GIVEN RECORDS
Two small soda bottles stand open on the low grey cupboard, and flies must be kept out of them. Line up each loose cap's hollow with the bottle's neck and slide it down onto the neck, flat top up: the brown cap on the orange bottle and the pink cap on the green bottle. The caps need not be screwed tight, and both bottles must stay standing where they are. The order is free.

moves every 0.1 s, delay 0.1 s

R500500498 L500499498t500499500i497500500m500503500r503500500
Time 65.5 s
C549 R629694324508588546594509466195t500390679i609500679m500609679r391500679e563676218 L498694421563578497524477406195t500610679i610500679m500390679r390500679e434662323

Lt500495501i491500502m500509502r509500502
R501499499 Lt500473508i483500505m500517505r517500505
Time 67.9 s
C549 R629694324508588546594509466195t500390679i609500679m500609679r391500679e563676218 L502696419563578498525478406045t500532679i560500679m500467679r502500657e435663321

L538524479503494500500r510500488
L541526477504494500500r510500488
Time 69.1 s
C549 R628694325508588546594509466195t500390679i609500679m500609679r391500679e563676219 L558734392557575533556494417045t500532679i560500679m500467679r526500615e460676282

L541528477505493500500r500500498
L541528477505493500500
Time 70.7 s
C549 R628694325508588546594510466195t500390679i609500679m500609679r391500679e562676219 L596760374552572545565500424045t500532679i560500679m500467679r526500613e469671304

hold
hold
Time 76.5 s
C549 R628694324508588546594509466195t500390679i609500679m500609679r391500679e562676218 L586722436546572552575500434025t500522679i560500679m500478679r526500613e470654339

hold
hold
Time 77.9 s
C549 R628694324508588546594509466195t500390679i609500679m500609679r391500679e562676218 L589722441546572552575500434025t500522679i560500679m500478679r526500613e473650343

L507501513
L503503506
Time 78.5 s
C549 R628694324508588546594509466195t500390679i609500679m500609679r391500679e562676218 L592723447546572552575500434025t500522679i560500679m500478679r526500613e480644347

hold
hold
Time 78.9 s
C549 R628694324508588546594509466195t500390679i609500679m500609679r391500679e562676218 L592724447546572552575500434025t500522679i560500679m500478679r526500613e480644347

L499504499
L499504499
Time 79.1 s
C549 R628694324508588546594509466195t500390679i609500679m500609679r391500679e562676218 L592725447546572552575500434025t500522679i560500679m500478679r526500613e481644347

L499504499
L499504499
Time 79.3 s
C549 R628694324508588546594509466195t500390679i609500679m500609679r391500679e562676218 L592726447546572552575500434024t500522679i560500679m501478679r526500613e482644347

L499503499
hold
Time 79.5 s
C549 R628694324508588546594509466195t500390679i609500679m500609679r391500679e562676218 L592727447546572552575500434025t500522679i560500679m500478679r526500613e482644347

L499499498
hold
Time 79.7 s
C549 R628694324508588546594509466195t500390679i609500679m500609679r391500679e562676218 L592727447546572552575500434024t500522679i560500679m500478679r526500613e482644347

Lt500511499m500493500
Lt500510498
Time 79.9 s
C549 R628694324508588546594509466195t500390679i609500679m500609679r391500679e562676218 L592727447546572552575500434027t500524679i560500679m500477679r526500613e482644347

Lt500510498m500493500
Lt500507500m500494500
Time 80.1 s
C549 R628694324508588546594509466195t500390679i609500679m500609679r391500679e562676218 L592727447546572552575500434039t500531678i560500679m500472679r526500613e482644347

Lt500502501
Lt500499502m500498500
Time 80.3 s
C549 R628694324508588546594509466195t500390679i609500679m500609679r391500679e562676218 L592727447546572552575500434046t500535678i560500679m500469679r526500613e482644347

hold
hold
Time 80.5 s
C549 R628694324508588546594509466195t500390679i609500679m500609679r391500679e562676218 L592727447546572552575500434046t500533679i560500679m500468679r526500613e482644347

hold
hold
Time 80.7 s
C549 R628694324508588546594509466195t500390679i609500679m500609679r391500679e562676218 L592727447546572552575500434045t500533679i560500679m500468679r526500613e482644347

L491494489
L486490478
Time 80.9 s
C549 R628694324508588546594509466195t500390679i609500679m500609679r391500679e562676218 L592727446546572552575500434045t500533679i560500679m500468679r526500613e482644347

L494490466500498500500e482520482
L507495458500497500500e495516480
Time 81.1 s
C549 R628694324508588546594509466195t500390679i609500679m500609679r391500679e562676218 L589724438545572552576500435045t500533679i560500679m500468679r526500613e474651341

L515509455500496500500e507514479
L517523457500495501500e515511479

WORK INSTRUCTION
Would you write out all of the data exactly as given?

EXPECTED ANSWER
Two small soda bottles stand open on the low grey cupboard, and flies must be kept out of them. Line up each loose cap's hollow with the bottle's neck and slide it down onto the neck, flat top up: the brown cap on the orange bottle and the pink cap on the green bottle. The caps need not be screwed tight, and both bottles must stay standing where they are. The order is free.

moves every 0.1 s, delay 0.1 s

R500500498 L500499498t500499500i497500500m500503500r503500500
Time 65.5 s
C549 R629694324508588546594509466195t500390679i609500679m500609679r391500679e563676218 L498694421563578497524477406195t500610679i610500679m500390679r390500679e434662323

Lt500495501i491500502m500509502r509500502
R501499499 Lt500473508i483500505m500517505r517500505
Time 67.9 s
C549 R629694324508588546594509466195t500390679i609500679m500609679r391500679e563676218 L502696419563578498525478406045t500532679i560500679m500467679r502500657e435663321

L538524479503494500500r510500488
L541526477504494500500r510500488
Time 69.1 s
C549 R628694325508588546594509466195t500390679i609500679m500609679r391500679e563676219 L558734392557575533556494417045t500532679i560500679m500467679r526500615e460676282

L541528477505493500500r500500498
L541528477505493500500
Time 70.7 s
C549 R628694325508588546594510466195t500390679i609500679m500609679r391500679e562676219 L596760374552572545565500424045t500532679i560500679m500467679r526500613e469671304

hold
hold
Time 76.5 s
C549 R628694324508588546594509466195t500390679i609500679m500609679r391500679e562676218 L586722436546572552575500434025t500522679i560500679m500478679r526500613e470654339

hold
hold
Time 77.9 s
C549 R628694324508588546594509466195t500390679i609500679m500609679r391500679e562676218 L589722441546572552575500434025t500522679i560500679m500478679r526500613e473650343

L507501513
L503503506
Time 78.5 s
C549 R628694324508588546594509466195t500390679i609500679m500609679r391500679e562676218 L592723447546572552575500434025t500522679i560500679m500478679r526500613e480644347

hold
hold
Time 78.9 s
C549 R628694324508588546594509466195t500390679i609500679m500609679r391500679e562676218 L592724447546572552575500434025t500522679i560500679m500478679r526500613e480644347

L499504499
L499504499
Time 79.1 s
C549 R628694324508588546594509466195t500390679i609500679m500609679r391500679e562676218 L592725447546572552575500434025t500522679i560500679m500478679r526500613e481644347

L499504499
L499504499
Time 79.3 s
C549 R628694324508588546594509466195t500390679i609500679m500609679r391500679e562676218 L592726447546572552575500434024t500522679i560500679m501478679r526500613e482644347

L499503499
hold
Time 79.5 s
C549 R628694324508588546594509466195t500390679i609500679m500609679r391500679e562676218 L592727447546572552575500434025t500522679i560500679m500478679r526500613e482644347

L499499498
hold
Time 79.7 s
C549 R628694324508588546594509466195t500390679i609500679m500609679r391500679e562676218 L592727447546572552575500434024t500522679i560500679m500478679r526500613e482644347

Lt500511499m500493500
Lt500510498
Time 79.9 s
C549 R628694324508588546594509466195t500390679i609500679m500609679r391500679e562676218 L592727447546572552575500434027t500524679i560500679m500477679r526500613e482644347

Lt500510498m500493500
Lt500507500m500494500
Time 80.1 s
C549 R628694324508588546594509466195t500390679i609500679m500609679r391500679e562676218 L592727447546572552575500434039t500531678i560500679m500472679r526500613e482644347

Lt500502501
Lt500499502m500498500
Time 80.3 s
C549 R628694324508588546594509466195t500390679i609500679m500609679r391500679e562676218 L592727447546572552575500434046t500535678i560500679m500469679r526500613e482644347

hold
hold
Time 80.5 s
C549 R628694324508588546594509466195t500390679i609500679m500609679r391500679e562676218 L592727447546572552575500434046t500533679i560500679m500468679r526500613e482644347

hold
hold
Time 80.7 s
C549 R628694324508588546594509466195t500390679i609500679m500609679r391500679e562676218 L592727447546572552575500434045t500533679i560500679m500468679r526500613e482644347

L491494489
L486490478
Time 80.9 s
C549 R628694324508588546594509466195t500390679i609500679m500609679r391500679e562676218 L592727446546572552575500434045t500533679i560500679m500468679r526500613e482644347

L494490466500498500500e482520482
L507495458500497500500e495516480
Time 81.1 s
C549 R628694324508588546594509466195t500390679i609500679m500609679r391500679e562676218 L589724438545572552576500435045t500533679i560500679m500468679r526500613e474651341

L515509455500496500500e507514479
L517523457500495501500e515511479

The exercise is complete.